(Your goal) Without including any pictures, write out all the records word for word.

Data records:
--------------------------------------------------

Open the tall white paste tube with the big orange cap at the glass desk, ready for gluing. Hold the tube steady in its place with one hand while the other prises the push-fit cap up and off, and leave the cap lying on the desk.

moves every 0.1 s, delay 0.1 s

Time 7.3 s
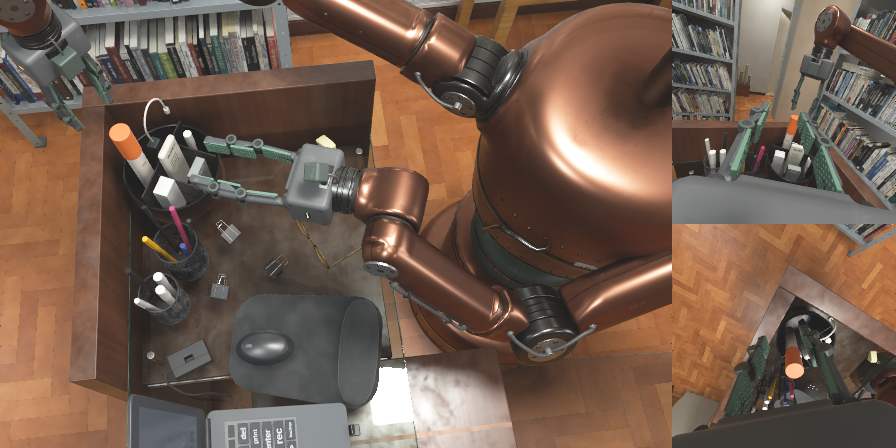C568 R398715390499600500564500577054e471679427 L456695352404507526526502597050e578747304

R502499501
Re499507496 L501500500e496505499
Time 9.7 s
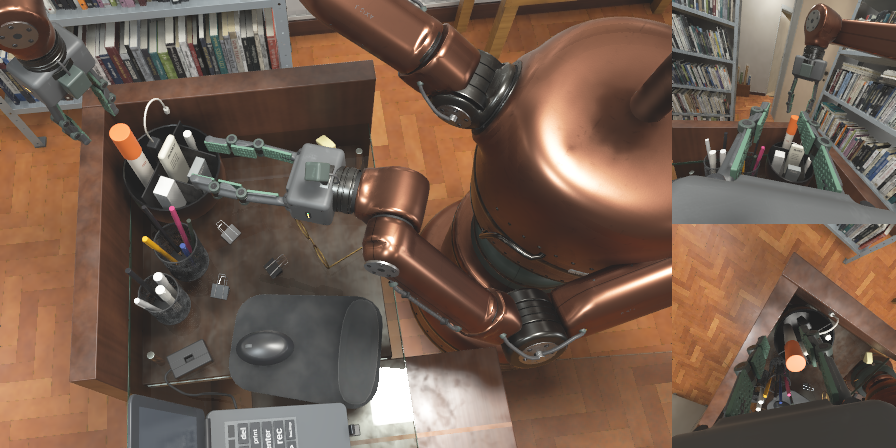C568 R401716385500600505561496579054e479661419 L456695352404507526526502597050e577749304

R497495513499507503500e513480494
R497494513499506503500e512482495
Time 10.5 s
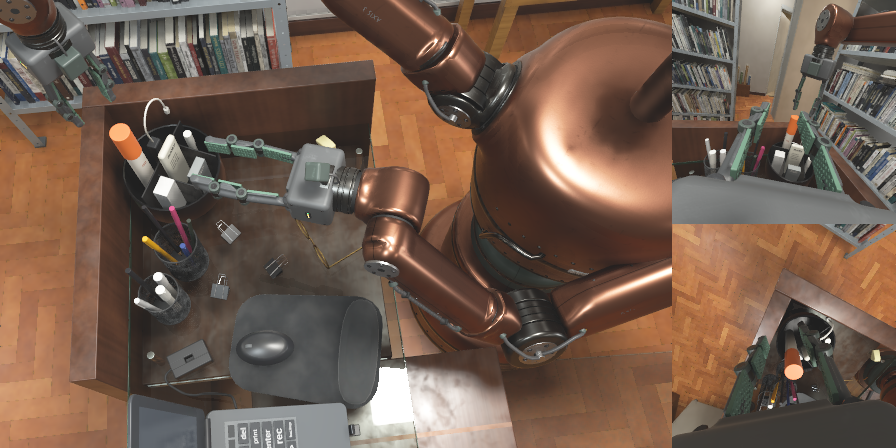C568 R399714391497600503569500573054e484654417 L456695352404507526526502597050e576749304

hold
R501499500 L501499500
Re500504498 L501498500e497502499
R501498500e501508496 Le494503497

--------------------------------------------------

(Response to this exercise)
Open the tall white paste tube with the big orange cap at the glass desk, ready for gluing. Hold the tube steady in its place with one hand while the other prises the push-fit cap up and off, and leave the cap lying on the desk.

moves every 0.1 s, delay 0.1 s

Time 7.3 s
C568 R398715390499600500564500577054e471679427 L456695352404507526526502597050e578747304

R502499501
Re499507496 L501500500e496505499
Time 9.7 s
C568 R401716385500600505561496579054e479661419 L456695352404507526526502597050e577749304

R497495513499507503500e513480494
R497494513499506503500e512482495
Time 10.5 s
C568 R399714391497600503569500573054e484654417 L456695352404507526526502597050e576749304

hold
R501499500 L501499500
Re500504498 L501498500e497502499
R501498500e501508496 Le494503497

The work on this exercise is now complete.